1. A seismic signal processing method, comprising:

obtaining an offset of a reflected seismic signal at a sampling point and the corresponding reflected wave arrival time;

constructing a non-hyperbolic dynamic correction formula based on Pade approximation according to the offset of the reflected seismic signal at the sampling point and the corresponding reflected wave arrival time;

extracting a vertical propagation velocity and anisotropy parameters of the reflected seismic signal according to the non-hyperbolic dynamic correction formula constructed based on Pade approximation.

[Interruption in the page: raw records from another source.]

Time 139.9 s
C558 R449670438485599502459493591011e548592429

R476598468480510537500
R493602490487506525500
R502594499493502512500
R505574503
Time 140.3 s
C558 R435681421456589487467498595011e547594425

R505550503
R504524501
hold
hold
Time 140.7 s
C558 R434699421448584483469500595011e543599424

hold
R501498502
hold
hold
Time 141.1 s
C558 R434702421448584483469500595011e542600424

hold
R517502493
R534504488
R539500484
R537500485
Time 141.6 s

2. The seismic signal processing method according to claim 1, wherein constructing the non-hyperbolic dynamic correction formula based on Pade approximation, according to the offset of the reflected seismic signal at the sampling point and the corresponding reflected wave arrival time comprises:

performing normalization process for the obtained offset of the reflected seismic signal at the sampling point and the reflected wave arrival time;

constructing a Pade approximation formula of the corresponding relation based on the normalized offset and normalized reflected wave arrival time.

3. The seismic signal processing method according to claim 2, wherein the Pade approximation formula of the corresponding relation based on the normalized offset and normalized reflected wave arrival time comprises:

${\tau }_{\mathrm{nn}}^2\left(x\right)=R_{\mathrm{nn}}\left(x\right)=\frac{\sum _{k=0}^nP_kx^{2k}}{\sum _{k=0}^nQ_kx^{2k}},$

wherein x represents the normalized offset, τ(x) represents the normalized reflected wave arrival time, n represents the order of the Pade approximation formula, and P_k and Q_k represent k-th undetermined coefficients.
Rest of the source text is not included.